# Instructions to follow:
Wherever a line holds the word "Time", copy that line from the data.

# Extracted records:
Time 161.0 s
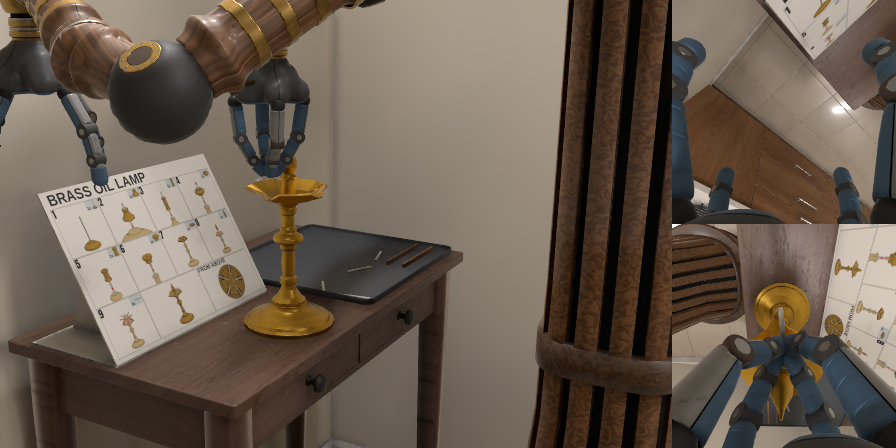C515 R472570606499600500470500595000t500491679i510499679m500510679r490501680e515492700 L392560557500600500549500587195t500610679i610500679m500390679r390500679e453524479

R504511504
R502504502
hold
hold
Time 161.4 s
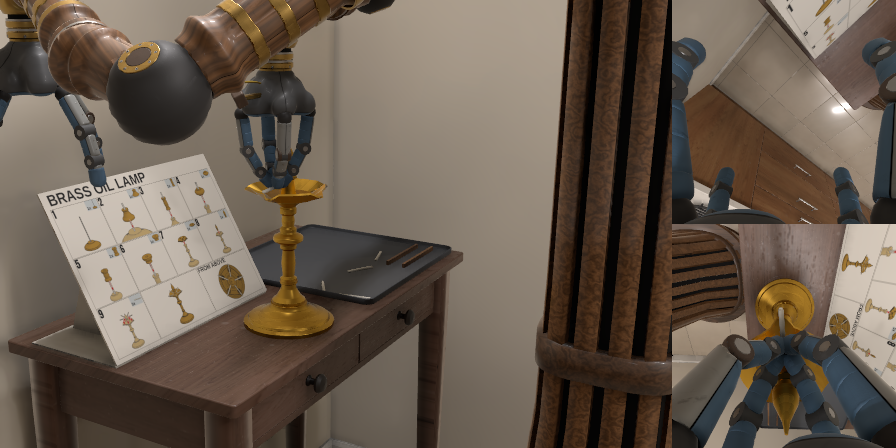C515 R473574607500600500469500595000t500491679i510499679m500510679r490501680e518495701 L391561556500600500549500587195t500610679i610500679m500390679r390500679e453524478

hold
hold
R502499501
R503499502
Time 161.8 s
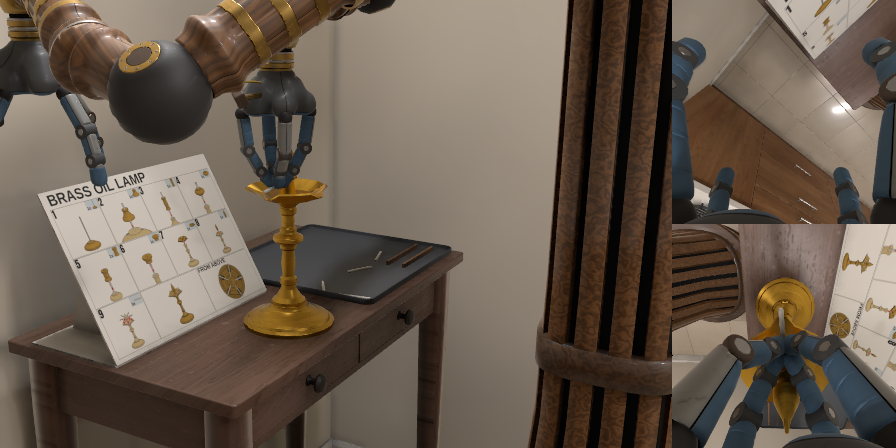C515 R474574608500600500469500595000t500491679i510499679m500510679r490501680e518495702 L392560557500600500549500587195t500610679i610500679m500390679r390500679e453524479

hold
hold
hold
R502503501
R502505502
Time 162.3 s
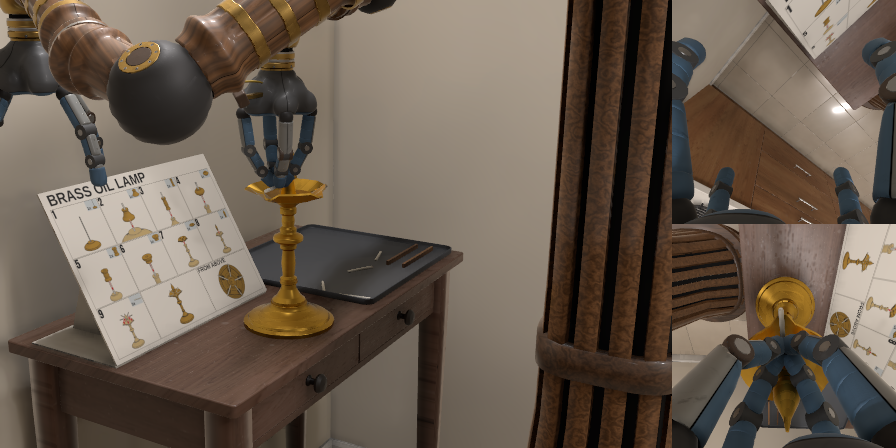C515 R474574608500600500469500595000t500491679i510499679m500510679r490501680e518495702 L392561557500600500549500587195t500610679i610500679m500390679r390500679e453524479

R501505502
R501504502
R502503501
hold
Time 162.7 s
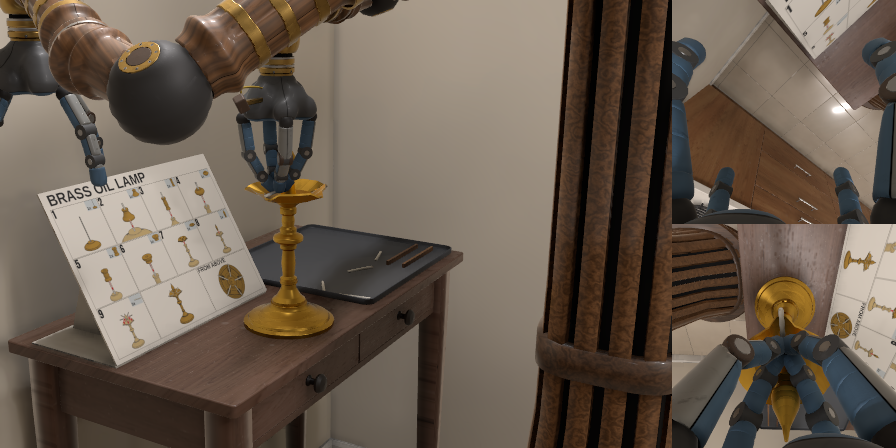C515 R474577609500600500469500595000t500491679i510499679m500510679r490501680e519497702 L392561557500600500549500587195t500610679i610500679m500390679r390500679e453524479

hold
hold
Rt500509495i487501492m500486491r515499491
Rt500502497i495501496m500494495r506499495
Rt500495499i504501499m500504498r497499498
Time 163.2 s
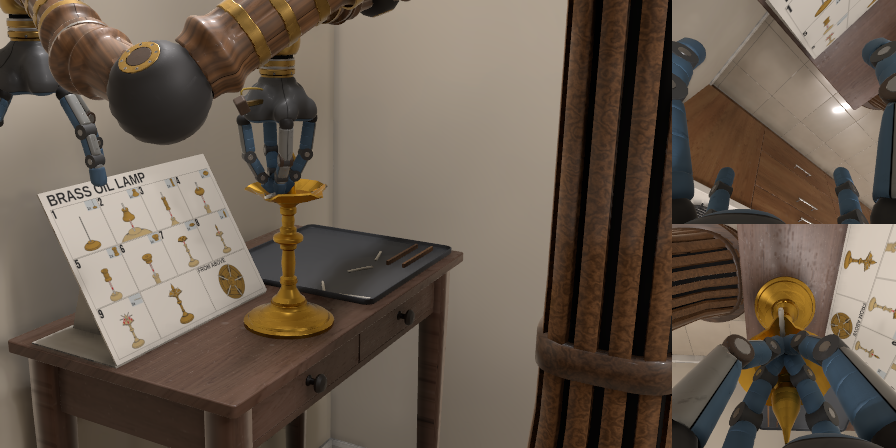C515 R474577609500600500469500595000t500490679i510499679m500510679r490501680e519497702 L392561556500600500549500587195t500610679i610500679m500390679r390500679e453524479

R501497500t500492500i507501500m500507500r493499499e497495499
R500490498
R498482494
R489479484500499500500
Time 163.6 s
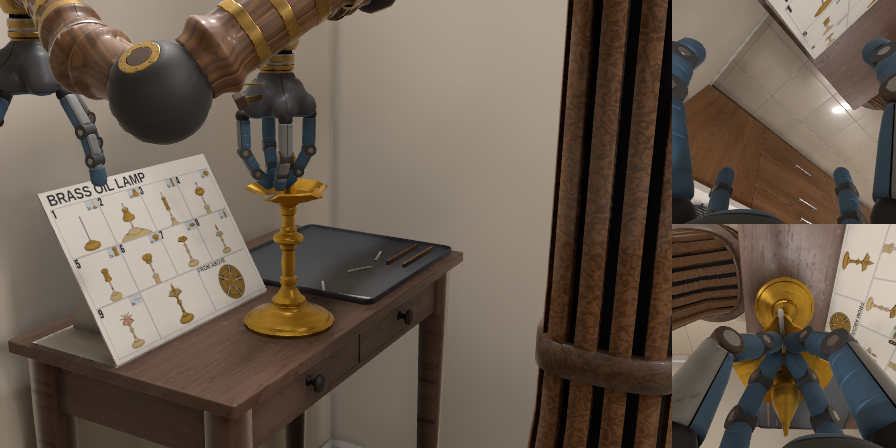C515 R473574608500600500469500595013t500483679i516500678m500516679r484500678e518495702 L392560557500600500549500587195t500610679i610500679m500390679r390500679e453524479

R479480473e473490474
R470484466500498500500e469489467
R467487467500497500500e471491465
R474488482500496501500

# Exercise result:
Time 161.0 s
Time 161.4 s
Time 161.8 s
Time 162.3 s
Time 162.7 s
Time 163.2 s
Time 163.6 s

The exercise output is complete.